The subject came up because I see my games as algorithms, a term that I met with in my computer programming days. To me, a game is an algorithm for the things people do, a prescription  for actions to be performed.  I used the idea of the algorithm in my blog about  Sophie Calle’s work, and also in my blog about the work of Laurence Weiner (see pic).  I also  blogged earlier  about Alexander Galloway who writes about algorithms in his ‘Essays on Algorithmic Culture’. His idea of the control in modern society being exercised by way of algorithms is one that fascinates me.

But before I go and discuss this idea, I need to talk about what an algorithm is. For I learned today that  it  is an unfamiliar term for a lot of people.

Let’s do Wiki first: In mathematics, computer science, and related subjects, an ‘algorithm’ is an effective method for solving a problem expressed as a finite sequence of instructions. Algorithms are used for calculation, data processing, and many other fields.

Each algorithm is a list of well-defined instructions for completing a task. Starting from an initial state, the instructions describe a computation that proceeds through a well-defined series of successive states, eventually terminating in a final ending state. The transition from one state to the next is not necessarily deterministic; some algorithms, known as randomized algorithms, incorporate randomness.

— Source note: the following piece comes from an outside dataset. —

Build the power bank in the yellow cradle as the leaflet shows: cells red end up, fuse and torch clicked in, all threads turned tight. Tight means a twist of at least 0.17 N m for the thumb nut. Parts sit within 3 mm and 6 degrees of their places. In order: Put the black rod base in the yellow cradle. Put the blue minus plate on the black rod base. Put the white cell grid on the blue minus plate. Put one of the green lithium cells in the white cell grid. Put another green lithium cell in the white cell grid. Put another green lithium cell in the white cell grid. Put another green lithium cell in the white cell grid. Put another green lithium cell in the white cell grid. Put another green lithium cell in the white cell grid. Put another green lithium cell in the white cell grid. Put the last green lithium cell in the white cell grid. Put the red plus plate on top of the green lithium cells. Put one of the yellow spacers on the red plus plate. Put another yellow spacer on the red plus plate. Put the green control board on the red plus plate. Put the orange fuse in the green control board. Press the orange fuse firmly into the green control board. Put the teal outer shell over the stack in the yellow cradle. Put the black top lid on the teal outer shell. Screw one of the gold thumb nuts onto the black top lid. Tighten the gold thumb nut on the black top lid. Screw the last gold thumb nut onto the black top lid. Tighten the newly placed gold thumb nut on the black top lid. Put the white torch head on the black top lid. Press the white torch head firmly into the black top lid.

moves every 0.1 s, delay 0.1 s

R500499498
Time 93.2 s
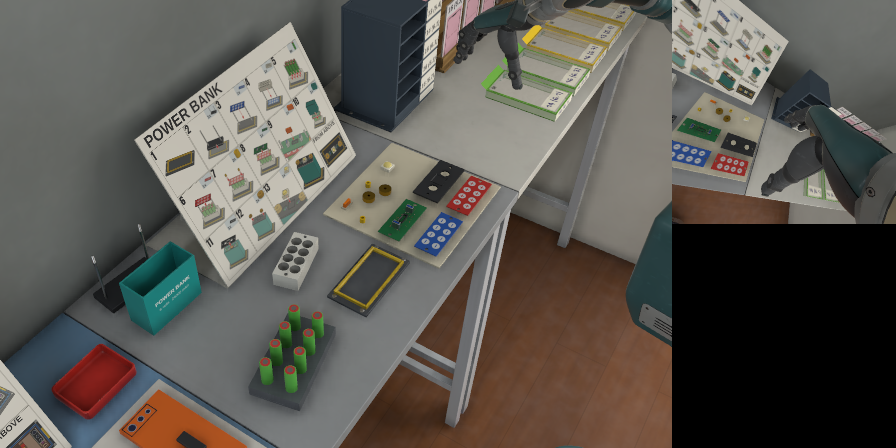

The example I used for explaining what an algorithm is is the following:

Imagine having a random row of numbers, for example 4, 7, 1, 11, 19, 2, 5, 14. I now want a computer to sort this row. My algorithm would be as follows: Read the first number, read the second number, compare, swich number on first position with number on second position if number on second  position is smaller than number on first position,  read number on third position,  compare, swich number on second position with number on third position if number on third  position is smaller than number on second  position,  read number on fourth  position &cet. Do the whole row again and again until no more swiches are necessary and voila, the row is sorted.

This is what the algorithm makes happen:

4, 7, 1, 11, 19, 2, 5, 14

4, 1, 7, 11, 2, 5, 14, 19

1, 4, 7, 2, 5, 11, 14, 19

1, 4, 2, 5, 7, 11, 14, 19

1, 2, 4, 5, 7, 11, 14, 19

Of course a math-like notation of the algorithm is much more compact and elegant than the language type instructions I gave first. So here goes:

procedure bubbleSort( A : list of sortable items ):
do
swapped := false
for each i in 0 to length(A) – 2 inclusive do:
if A[i] > A[i+1] then
swap( A[i], A[i+1] )
swapped := true
end if
end for
while swapped
end procedure

This is only one of the many ways a row can be sorted. It even has a name of its own: Bubble Sort, named after the way small elements bubble through the row until they find their place. And this clean elegance is why I love computer programming. Used some of these skills when programming the game-interface to my essay for MaHKU.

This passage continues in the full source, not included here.